I watched my two eldest and didn’t know what to do.  In the end, I said nothing.  My new sister-in-law spent a fortune on this wedding.  It would have been ruined if I had chosen to confront this person.  They were probably drunk, and they would have made drama that no one needed.  Now that it’s over, I’m sitting here wondering if I broach the subject with my kids.  Do I ask them if they heard?  I’m inclined not to.  I don’t want to bring it up if they weren’t really listening.  It’s possible they didn’t hear.  If they did, that had to hurt so badly.  If they didn’t though, then I’m just creating needless drama and heartache.
Whether they heard or not, this kind of thing breaks my heart for them.  It also makes me wish that, just for a little while, we weren’t so conspicuous.  Not that I would change who they are, or how they look, but if for just a few days we could all live without the constant questions, the double takes, and the ignorant comments, I would do it.  

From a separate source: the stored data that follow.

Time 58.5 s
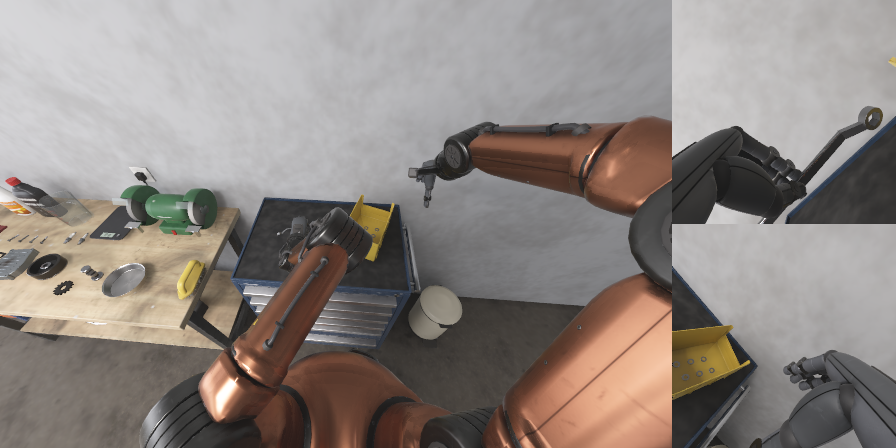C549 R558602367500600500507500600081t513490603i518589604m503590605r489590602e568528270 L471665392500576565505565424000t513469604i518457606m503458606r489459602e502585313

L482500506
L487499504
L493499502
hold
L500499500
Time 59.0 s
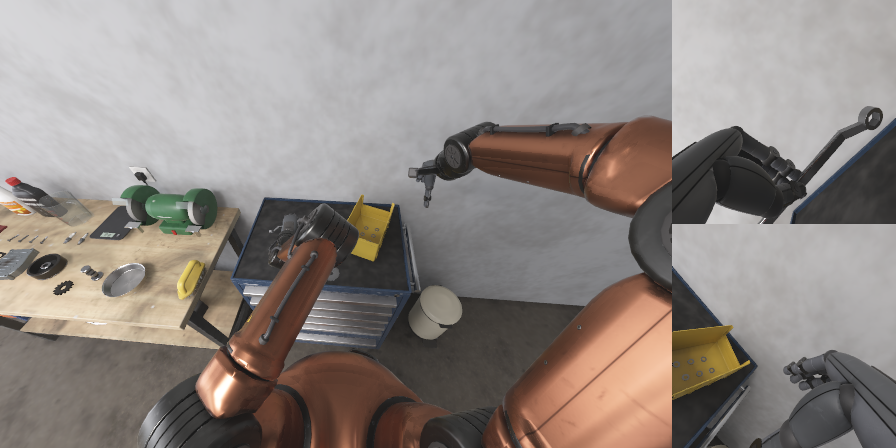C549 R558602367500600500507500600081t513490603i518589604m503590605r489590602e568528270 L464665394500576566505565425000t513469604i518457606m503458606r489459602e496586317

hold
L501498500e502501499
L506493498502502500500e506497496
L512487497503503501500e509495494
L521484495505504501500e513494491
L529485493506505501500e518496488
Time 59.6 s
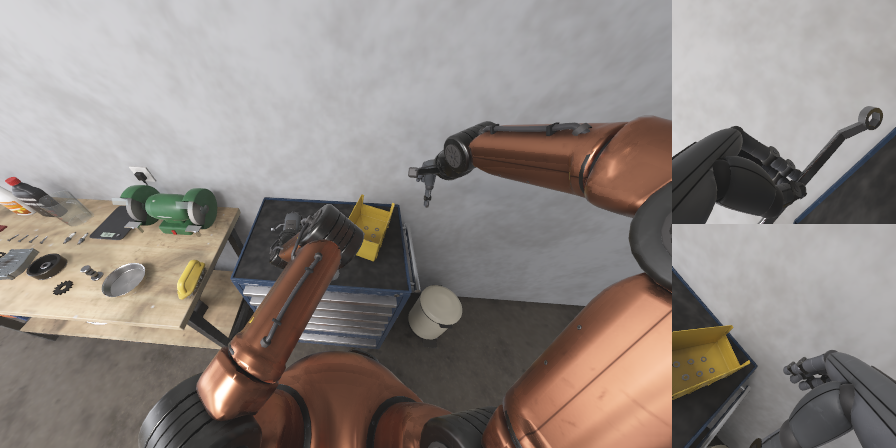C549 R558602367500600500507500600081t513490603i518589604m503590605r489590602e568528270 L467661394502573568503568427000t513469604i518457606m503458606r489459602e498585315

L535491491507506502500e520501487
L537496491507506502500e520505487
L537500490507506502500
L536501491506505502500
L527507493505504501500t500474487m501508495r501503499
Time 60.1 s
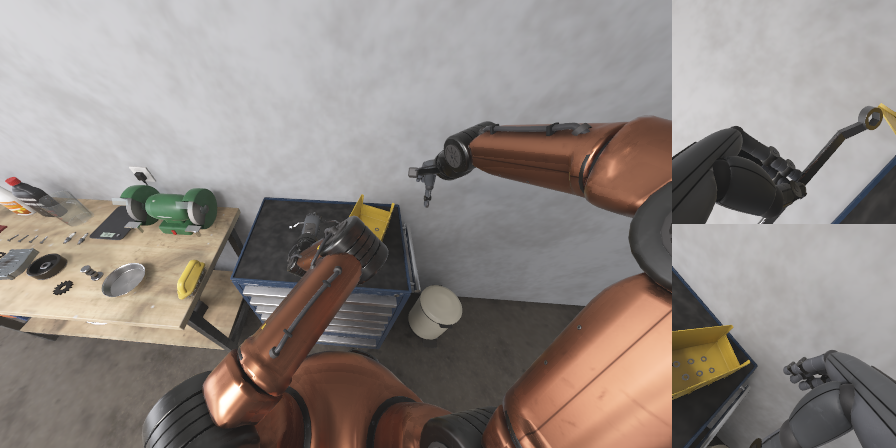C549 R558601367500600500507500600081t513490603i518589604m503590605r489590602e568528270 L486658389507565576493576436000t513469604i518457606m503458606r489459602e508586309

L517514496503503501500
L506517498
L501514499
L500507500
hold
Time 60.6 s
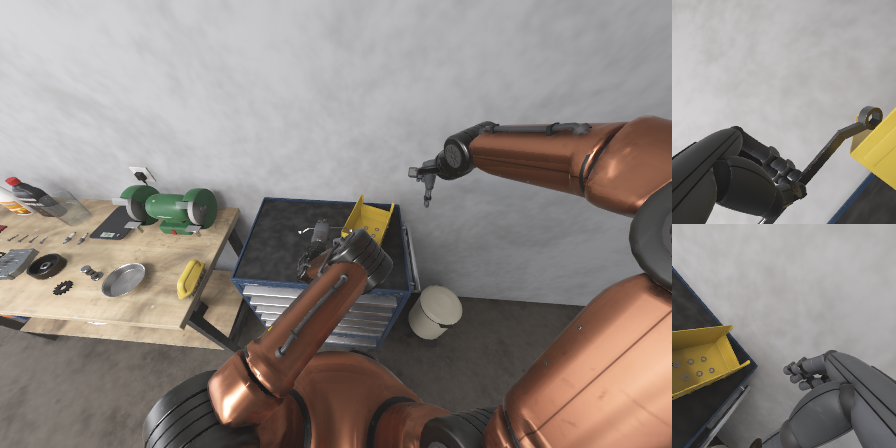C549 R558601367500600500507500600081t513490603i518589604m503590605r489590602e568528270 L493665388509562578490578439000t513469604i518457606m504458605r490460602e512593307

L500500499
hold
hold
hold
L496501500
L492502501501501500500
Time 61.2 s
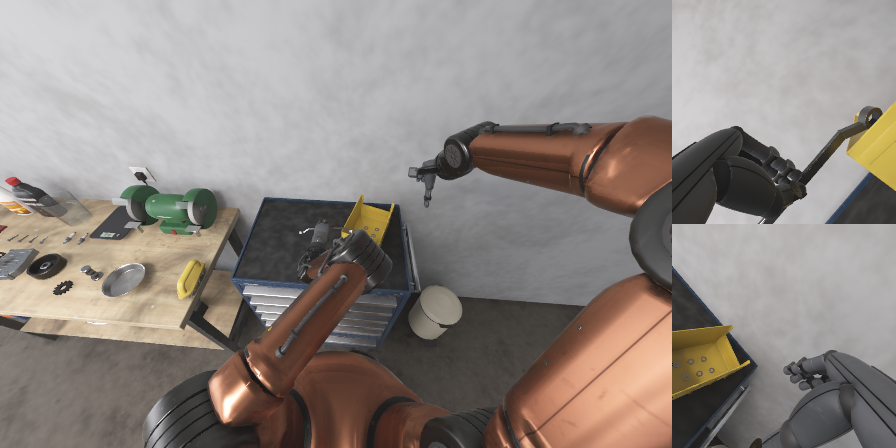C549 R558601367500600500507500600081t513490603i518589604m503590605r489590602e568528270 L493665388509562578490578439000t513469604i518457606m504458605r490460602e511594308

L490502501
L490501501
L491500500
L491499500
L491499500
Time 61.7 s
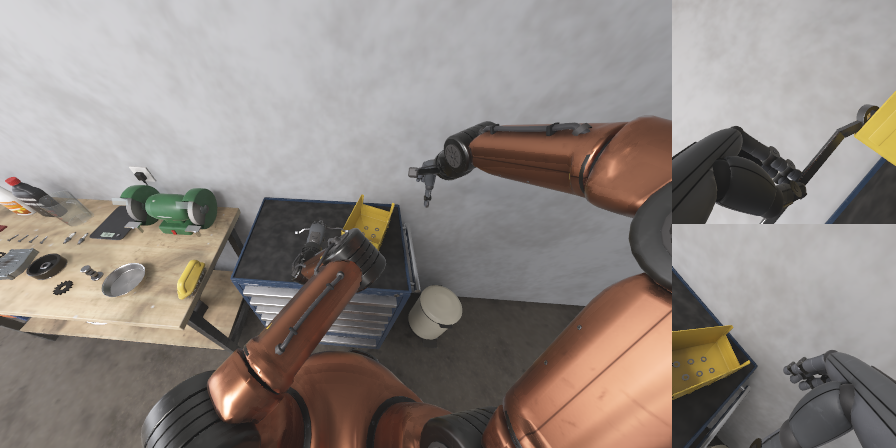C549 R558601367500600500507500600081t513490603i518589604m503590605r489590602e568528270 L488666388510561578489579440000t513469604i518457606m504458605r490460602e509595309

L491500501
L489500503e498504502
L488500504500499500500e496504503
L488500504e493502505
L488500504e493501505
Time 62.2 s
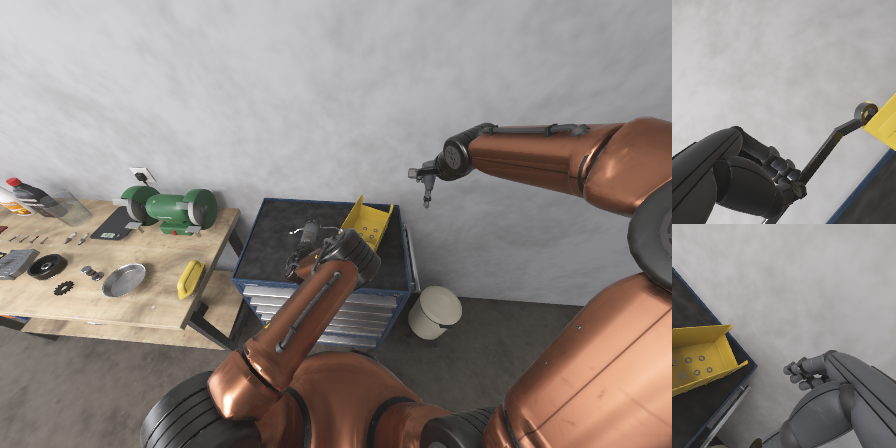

Mostly, I wish the real world would just disappear for a little while.  Do I wish my family away with them though?  We lost a lot of friendships and relatives when we made the decision to adopt the kids from Ghana.  Our lives became almost too ‘out there’ for some people to handle.  So, they just backed away.  Those kind of relationships were easy to let go of.  This is my family though.  Do I walk away from family?    
After this, I’m tempted to.  I’m tempted to just tell myself that this was the turning point and then try to shut out the outside world for as long as humanly possible.  If that includes my family, then so be it.
Alas, I know that’s not possible, and probably isn’t good for anyone.  
It doesn’t stop me from wishing it away though.  Just for today.   
who knows that the real world is called real for a reason.